Little evidence has emerged to suggest that Amazonia as a whole has entered the environmental criticality stage. Press and television coverage of Amazonia depicting a massive pall of smoke might give the impression that the region is being rapidly transformed into a bleak landscape, devoid of resources. But even in areas undergoing the most intensive environmental changes, such as along many parts of the Amazon flood plain and active colonization zones in southeastern and south-western Amazonia, it would be difficult to argue that environmental degradation has reached the point that current land-use systems are collapsing.
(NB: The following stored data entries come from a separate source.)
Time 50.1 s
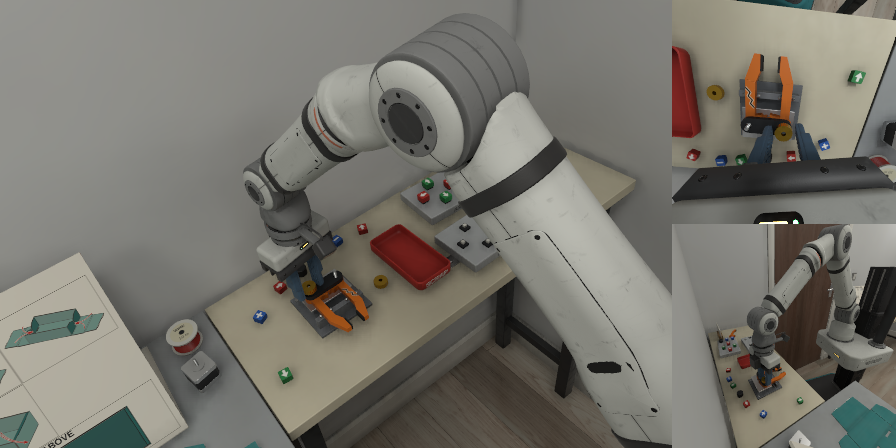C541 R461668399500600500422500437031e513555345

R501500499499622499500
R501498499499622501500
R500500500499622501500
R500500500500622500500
Some individual farms or ranches may have reached that point, but it is doubtful that areas on the scale of one or two square kilometres fall within that dire category.

Rather, areas occupied by people in Amazon fit better the environmental endangerment and especially the environmental impoverishment categories. Much of the Amazon still remains in forest, thus dampening many of the environmental effects of human interventions on a regional scale. Further, the majority of cleared areas or natural areas experiencing significant extractive activities are more representative of environmental impoverishment. Broad definitions and aggregate assessments do not mean that Amazonia is safe from irreversible ecological change or social marginalization. Environmental impoverishment of many settled areas means that options for future generations are being significantly narrowed by current management of land and aquatic resources (Turner et al. 1995). As will be emphasized in a later chapter, the flood-plain forests of the Amazon are among the most endangered ecosystems in Latin America.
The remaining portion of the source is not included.